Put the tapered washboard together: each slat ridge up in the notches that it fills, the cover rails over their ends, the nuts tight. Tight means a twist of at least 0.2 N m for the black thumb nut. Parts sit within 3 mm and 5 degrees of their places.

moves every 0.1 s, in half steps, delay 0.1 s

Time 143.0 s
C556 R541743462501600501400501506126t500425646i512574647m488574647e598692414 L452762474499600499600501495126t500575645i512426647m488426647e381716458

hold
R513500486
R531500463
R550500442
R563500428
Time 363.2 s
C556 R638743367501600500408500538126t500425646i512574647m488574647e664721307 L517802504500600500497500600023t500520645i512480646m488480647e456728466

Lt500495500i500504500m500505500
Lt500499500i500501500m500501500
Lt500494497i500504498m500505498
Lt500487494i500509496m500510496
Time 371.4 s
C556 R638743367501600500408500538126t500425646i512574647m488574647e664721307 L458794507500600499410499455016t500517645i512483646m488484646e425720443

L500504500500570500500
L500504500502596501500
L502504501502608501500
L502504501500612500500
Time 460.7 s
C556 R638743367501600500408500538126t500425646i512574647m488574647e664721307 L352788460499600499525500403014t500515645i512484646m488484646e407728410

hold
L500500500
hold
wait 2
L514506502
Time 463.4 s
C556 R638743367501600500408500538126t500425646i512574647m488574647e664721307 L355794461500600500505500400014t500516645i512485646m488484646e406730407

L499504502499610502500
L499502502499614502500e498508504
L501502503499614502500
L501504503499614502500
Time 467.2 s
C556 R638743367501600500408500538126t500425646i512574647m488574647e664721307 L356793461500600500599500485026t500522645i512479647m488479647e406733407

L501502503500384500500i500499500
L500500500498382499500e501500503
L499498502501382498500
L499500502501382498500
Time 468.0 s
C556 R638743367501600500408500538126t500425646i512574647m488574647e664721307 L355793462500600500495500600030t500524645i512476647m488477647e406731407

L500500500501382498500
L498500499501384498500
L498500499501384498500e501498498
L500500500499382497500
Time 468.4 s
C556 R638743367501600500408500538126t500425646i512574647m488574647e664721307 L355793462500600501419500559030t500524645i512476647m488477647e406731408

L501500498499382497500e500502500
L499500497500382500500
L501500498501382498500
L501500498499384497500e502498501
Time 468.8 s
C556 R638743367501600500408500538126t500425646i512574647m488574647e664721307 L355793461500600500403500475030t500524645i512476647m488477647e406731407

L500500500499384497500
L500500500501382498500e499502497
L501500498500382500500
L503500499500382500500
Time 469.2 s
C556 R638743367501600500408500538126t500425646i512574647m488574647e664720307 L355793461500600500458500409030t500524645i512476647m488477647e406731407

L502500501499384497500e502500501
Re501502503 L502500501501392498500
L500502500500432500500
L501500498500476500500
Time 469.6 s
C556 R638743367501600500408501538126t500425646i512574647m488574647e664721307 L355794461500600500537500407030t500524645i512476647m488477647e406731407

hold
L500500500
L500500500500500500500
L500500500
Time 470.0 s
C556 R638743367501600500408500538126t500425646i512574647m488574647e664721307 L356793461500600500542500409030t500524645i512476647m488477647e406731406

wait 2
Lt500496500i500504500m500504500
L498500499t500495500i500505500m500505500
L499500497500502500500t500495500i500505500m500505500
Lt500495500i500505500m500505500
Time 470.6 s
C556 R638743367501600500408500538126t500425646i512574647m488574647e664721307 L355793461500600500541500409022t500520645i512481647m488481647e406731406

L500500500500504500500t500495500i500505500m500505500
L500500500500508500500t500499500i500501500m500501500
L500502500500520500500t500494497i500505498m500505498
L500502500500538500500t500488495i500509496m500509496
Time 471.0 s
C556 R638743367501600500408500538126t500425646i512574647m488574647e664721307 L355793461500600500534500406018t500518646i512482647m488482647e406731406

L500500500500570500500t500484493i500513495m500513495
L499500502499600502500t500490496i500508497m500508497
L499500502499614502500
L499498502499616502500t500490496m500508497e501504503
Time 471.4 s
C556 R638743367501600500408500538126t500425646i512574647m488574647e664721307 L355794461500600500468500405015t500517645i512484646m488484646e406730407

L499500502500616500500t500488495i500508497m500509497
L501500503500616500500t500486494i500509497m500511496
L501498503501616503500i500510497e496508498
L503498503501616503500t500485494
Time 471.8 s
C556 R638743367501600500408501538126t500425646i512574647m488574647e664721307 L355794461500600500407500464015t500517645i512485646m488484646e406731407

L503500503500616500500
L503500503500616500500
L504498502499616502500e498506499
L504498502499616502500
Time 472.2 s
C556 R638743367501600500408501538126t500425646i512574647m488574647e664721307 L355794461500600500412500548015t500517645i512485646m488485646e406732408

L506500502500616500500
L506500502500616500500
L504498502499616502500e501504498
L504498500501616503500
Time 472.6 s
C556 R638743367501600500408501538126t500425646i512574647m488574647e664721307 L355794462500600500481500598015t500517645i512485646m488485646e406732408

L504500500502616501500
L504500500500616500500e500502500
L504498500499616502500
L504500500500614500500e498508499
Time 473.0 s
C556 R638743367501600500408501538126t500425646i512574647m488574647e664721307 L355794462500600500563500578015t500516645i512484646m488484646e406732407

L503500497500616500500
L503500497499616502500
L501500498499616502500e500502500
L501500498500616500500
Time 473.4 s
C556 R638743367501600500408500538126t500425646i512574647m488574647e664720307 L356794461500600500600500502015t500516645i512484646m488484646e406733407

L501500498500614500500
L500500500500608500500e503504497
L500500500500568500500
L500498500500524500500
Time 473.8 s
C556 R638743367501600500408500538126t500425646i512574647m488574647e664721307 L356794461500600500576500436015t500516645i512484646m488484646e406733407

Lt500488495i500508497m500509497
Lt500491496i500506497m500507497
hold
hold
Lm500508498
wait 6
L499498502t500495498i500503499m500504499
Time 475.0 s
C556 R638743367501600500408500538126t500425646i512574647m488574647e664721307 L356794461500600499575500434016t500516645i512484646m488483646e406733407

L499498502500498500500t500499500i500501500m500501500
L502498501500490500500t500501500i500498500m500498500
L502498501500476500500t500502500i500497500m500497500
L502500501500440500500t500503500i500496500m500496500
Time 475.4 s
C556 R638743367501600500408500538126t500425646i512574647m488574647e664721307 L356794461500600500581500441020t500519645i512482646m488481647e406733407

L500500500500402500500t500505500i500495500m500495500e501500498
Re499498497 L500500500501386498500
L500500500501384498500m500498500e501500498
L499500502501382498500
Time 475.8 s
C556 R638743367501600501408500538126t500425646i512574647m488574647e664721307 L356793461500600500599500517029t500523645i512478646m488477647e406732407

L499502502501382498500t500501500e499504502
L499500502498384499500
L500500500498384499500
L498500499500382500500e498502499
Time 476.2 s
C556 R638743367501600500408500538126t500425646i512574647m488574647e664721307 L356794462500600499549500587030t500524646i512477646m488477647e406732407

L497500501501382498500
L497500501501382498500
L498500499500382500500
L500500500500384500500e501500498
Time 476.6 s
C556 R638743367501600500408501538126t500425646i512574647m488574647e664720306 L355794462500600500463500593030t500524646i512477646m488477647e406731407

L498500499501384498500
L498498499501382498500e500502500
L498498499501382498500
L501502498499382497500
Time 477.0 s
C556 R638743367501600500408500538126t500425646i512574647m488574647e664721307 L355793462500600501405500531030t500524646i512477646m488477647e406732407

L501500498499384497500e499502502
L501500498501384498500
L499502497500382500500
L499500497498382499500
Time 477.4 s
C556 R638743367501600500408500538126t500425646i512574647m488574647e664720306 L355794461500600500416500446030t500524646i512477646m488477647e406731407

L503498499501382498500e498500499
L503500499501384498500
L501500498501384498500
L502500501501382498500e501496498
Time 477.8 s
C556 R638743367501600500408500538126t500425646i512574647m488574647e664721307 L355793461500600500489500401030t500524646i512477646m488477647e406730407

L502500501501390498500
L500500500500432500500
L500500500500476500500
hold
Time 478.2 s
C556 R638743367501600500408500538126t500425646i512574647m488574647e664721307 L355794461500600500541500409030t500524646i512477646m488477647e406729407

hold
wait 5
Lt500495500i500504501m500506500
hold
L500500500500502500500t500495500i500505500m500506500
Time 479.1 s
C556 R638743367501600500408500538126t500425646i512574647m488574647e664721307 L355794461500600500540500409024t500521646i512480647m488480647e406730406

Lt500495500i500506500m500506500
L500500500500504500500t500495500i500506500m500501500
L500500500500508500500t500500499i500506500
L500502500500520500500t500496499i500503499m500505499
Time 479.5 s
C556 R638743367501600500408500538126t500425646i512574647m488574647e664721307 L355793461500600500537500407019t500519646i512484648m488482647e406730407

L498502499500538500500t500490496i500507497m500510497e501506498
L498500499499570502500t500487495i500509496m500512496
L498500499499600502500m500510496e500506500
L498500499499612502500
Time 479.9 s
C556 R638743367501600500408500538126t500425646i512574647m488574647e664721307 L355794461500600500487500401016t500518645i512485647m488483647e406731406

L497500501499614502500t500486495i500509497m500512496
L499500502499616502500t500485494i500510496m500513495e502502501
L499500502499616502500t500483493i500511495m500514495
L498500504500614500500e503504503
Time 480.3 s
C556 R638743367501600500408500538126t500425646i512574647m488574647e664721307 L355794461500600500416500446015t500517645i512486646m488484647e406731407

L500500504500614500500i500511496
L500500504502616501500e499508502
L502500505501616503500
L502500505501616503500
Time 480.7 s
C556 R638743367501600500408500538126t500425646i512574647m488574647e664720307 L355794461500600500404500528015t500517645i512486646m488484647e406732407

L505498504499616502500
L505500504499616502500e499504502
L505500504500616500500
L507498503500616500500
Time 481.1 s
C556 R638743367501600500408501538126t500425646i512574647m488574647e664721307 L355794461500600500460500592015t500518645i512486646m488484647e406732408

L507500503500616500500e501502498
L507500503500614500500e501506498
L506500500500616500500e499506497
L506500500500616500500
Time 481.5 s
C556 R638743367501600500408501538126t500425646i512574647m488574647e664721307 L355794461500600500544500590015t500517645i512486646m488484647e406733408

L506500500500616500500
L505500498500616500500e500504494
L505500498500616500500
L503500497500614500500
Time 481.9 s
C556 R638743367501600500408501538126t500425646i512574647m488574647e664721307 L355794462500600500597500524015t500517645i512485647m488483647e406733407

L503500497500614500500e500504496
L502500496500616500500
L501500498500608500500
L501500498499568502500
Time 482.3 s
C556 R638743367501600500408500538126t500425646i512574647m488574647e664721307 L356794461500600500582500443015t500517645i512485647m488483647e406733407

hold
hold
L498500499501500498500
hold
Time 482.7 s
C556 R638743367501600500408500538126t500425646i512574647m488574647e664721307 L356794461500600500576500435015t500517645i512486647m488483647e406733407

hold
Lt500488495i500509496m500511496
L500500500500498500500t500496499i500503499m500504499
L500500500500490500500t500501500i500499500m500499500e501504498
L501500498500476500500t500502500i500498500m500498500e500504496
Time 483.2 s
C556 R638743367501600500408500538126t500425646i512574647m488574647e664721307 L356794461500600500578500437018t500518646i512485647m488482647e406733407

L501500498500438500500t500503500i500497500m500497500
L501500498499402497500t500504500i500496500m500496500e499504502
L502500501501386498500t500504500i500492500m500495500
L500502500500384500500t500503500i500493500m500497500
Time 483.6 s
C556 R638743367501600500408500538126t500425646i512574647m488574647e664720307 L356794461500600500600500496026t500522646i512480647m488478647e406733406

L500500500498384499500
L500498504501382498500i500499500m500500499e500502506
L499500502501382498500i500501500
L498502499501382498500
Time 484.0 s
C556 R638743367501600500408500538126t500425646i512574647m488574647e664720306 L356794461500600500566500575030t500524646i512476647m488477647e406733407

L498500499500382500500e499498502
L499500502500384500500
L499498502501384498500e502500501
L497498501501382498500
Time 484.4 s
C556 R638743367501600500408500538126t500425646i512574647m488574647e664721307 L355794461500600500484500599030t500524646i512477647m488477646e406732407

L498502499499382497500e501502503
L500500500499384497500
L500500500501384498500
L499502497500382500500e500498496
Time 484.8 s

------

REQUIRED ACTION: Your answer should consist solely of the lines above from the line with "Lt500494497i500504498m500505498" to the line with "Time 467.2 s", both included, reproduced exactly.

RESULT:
Lt500494497i500504498m500505498
Lt500487494i500509496m500510496
Time 371.4 s
C556 R638743367501600500408500538126t500425646i512574647m488574647e664721307 L458794507500600499410499455016t500517645i512483646m488484646e425720443

L500504500500570500500
L500504500502596501500
L502504501502608501500
L502504501500612500500
Time 460.7 s
C556 R638743367501600500408500538126t500425646i512574647m488574647e664721307 L352788460499600499525500403014t500515645i512484646m488484646e407728410

hold
L500500500
hold
wait 2
L514506502
Time 463.4 s
C556 R638743367501600500408500538126t500425646i512574647m488574647e664721307 L355794461500600500505500400014t500516645i512485646m488484646e406730407

L499504502499610502500
L499502502499614502500e498508504
L501502503499614502500
L501504503499614502500
Time 467.2 s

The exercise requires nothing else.